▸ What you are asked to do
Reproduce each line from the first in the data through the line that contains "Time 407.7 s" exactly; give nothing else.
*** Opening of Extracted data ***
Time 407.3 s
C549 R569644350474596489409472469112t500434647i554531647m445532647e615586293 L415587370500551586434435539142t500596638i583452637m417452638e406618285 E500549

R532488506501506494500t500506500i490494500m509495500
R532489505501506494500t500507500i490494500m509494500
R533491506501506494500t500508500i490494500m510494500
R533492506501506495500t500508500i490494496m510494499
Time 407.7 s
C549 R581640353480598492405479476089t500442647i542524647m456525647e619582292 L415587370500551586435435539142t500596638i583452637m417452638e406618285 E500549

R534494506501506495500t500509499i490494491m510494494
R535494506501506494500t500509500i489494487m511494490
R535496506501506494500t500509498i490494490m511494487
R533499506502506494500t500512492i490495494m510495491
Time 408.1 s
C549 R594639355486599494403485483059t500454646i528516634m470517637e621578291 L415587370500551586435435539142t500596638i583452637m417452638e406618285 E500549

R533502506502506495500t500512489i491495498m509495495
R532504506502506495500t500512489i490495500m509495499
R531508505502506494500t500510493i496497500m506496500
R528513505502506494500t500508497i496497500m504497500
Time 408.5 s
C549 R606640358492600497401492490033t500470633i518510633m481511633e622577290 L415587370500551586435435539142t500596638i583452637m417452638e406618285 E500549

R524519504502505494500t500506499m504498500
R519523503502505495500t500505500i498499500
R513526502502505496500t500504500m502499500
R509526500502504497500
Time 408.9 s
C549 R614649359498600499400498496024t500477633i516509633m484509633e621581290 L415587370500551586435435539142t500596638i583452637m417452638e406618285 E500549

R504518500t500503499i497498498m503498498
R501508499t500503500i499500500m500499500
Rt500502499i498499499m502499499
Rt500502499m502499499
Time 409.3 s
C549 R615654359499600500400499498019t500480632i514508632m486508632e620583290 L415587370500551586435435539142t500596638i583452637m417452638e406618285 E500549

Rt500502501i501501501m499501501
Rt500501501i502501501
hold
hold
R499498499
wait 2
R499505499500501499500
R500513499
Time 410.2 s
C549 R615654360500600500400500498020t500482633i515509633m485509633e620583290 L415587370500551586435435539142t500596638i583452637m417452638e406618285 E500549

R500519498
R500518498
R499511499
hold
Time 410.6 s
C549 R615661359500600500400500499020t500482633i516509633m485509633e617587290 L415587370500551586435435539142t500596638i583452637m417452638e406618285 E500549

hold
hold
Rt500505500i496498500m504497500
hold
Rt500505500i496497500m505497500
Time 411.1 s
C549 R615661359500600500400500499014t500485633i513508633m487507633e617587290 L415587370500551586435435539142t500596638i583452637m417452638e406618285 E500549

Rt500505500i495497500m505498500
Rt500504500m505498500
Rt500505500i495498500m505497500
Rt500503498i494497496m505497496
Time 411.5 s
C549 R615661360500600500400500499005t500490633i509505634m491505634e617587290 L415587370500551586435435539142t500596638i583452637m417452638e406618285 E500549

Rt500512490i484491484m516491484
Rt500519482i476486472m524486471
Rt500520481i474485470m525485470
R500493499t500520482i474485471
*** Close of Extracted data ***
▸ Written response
Time 407.3 s
C549 R569644350474596489409472469112t500434647i554531647m445532647e615586293 L415587370500551586434435539142t500596638i583452637m417452638e406618285 E500549

R532488506501506494500t500506500i490494500m509495500
R532489505501506494500t500507500i490494500m509494500
R533491506501506494500t500508500i490494500m510494500
R533492506501506495500t500508500i490494496m510494499
Time 407.7 s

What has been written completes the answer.